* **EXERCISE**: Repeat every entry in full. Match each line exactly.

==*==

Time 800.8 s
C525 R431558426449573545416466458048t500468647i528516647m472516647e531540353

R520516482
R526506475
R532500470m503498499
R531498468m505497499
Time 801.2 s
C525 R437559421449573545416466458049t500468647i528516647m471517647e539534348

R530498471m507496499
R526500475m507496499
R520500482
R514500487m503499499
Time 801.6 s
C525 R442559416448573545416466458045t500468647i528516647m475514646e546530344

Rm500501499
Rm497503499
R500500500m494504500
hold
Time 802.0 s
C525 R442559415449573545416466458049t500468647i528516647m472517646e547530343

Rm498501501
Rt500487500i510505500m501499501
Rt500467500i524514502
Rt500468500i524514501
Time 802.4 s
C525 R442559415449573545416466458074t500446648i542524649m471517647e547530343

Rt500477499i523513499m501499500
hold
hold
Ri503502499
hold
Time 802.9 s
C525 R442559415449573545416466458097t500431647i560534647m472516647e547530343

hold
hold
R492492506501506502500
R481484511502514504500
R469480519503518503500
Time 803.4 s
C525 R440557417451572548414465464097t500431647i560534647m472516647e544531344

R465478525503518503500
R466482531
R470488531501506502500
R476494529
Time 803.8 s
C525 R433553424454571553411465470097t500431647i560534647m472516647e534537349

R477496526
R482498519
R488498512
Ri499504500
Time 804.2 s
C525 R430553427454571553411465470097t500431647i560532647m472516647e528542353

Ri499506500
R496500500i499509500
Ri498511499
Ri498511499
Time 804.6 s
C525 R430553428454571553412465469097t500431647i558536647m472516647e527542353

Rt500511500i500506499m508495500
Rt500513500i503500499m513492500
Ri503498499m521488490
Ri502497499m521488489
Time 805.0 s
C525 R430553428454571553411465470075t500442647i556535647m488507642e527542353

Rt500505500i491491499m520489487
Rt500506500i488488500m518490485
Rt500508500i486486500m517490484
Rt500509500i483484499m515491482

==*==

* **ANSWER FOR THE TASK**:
Time 800.8 s
C525 R431558426449573545416466458048t500468647i528516647m472516647e531540353

R520516482
R526506475
R532500470m503498499
R531498468m505497499
Time 801.2 s
C525 R437559421449573545416466458049t500468647i528516647m471517647e539534348

R530498471m507496499
R526500475m507496499
R520500482
R514500487m503499499
Time 801.6 s
C525 R442559416448573545416466458045t500468647i528516647m475514646e546530344

Rm500501499
Rm497503499
R500500500m494504500
hold
Time 802.0 s
C525 R442559415449573545416466458049t500468647i528516647m472517646e547530343

Rm498501501
Rt500487500i510505500m501499501
Rt500467500i524514502
Rt500468500i524514501
Time 802.4 s
C525 R442559415449573545416466458074t500446648i542524649m471517647e547530343

Rt500477499i523513499m501499500
hold
hold
Ri503502499
hold
Time 802.9 s
C525 R442559415449573545416466458097t500431647i560534647m472516647e547530343

hold
hold
R492492506501506502500
R481484511502514504500
R469480519503518503500
Time 803.4 s
C525 R440557417451572548414465464097t500431647i560534647m472516647e544531344

R465478525503518503500
R466482531
R470488531501506502500
R476494529
Time 803.8 s
C525 R433553424454571553411465470097t500431647i560534647m472516647e534537349

R477496526
R482498519
R488498512
Ri499504500
Time 804.2 s
C525 R430553427454571553411465470097t500431647i560532647m472516647e528542353

Ri499506500
R496500500i499509500
Ri498511499
Ri498511499
Time 804.6 s
C525 R430553428454571553412465469097t500431647i558536647m472516647e527542353

Rt500511500i500506499m508495500
Rt500513500i503500499m513492500
Ri503498499m521488490
Ri502497499m521488489
Time 805.0 s
C525 R430553428454571553411465470075t500442647i556535647m488507642e527542353

Rt500505500i491491499m520489487
Rt500506500i488488500m518490485
Rt500508500i486486500m517490484
Rt500509500i483484499m515491482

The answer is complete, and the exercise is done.